Stage 1: Problem Solution Fit
At this stage you don’t have enough evidence to suggest that your customers actually care about your value proposition. It literally exists on-paper. For example, Apple believes on-paper that its Apple Music streaming service will provide better value than Spotify through better curation and personalization. Apple even believes they can reimagine radio through its Beats1 channel. That fit can’t be certain until Apple tests their value proposition on customers.

Stage 2: Product-Market fit.
The search for this fit will be a long and iterative process. It won’t happen overnight. Your team will constantly test to validate or invalidate their assumptions around your value proposition. You might even learn that many of your on-paper ideas didn’t create the customer value you assumed it would.
As Apple tests its Apple Music service over the coming weeks, the company will learn if its claim to curation and personalization will connect with their customers in ways Spotify hasn’t. .

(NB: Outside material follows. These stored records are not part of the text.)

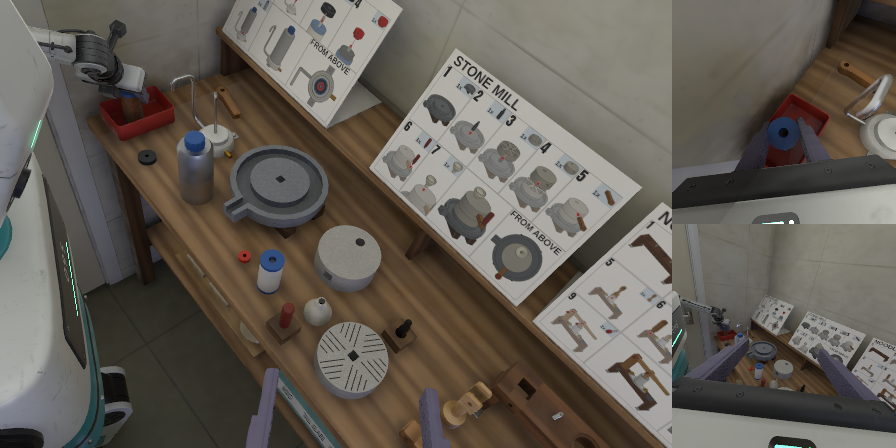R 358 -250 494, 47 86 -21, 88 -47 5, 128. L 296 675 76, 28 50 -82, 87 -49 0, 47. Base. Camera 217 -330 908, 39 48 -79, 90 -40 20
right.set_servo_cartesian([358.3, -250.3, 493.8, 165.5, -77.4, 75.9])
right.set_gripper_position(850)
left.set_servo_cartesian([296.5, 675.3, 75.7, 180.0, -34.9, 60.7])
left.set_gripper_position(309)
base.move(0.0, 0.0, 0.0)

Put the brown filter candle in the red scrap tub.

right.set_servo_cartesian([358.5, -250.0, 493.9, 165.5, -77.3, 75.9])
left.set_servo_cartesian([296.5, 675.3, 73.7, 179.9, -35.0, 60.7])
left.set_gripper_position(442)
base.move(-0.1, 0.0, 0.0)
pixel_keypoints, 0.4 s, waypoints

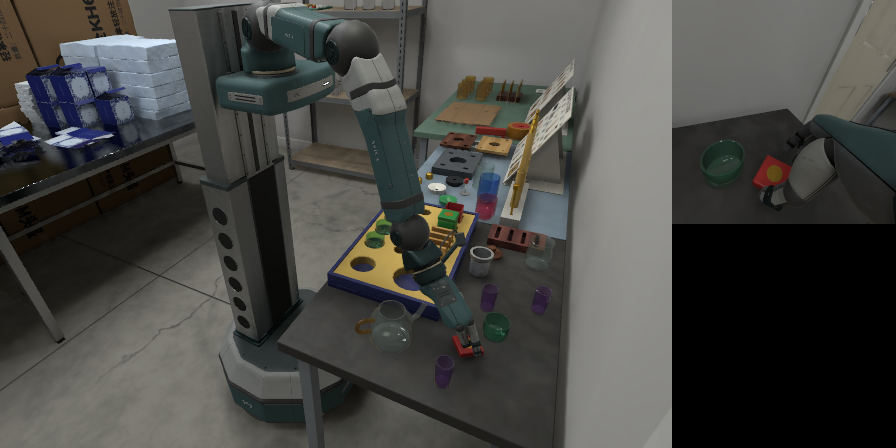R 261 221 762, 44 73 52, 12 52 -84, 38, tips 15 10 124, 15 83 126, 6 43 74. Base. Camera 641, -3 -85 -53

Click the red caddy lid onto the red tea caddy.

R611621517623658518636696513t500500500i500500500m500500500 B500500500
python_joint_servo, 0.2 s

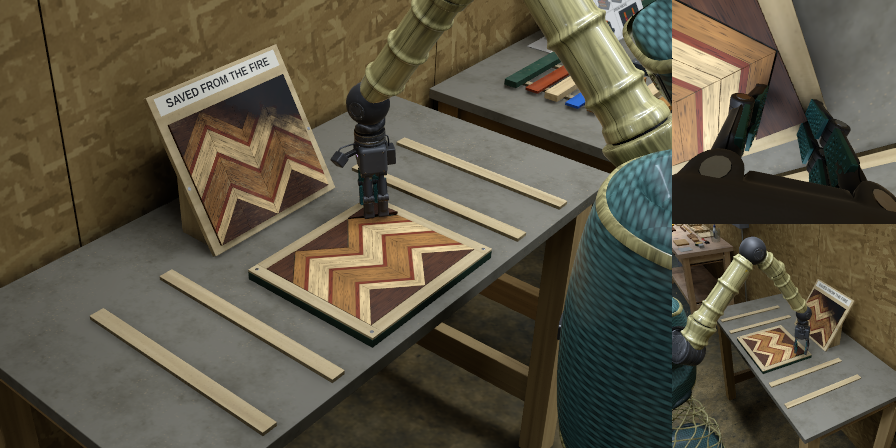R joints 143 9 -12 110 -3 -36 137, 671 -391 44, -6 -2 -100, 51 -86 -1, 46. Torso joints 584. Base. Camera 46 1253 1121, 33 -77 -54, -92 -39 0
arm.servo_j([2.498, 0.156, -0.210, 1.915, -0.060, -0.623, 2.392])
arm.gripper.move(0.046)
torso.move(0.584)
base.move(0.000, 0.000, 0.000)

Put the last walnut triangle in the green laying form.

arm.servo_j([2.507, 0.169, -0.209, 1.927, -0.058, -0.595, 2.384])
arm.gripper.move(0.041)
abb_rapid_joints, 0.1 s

But will it sell? That’s the final and pivotal stage in the search for fit.

Stage 3: Business Model Fit
The business model fit is the piece of the puzzle tech companies are still trying to place. How each company makes a profit from its new services will determine which business survives and which business will fail in their search. It’s a laborious back and forth between designing a value proposition that creates value for your customers, and a business model that creates value for your company. Let’s use my Apple example again. As the 3 month trial for Apple Music ends, will customers be willing to sign up for a monthly subscription, or will they stick to a provider like Spotify?

So what looks and feels like similar products or services right now will dramatically transform as the search for a successful business model continues. Google, Apple, Microsoft, and others have to continue searching for the right combination of value proposition features and a business model that works.

What do you think? Have we reached peak tech innovation?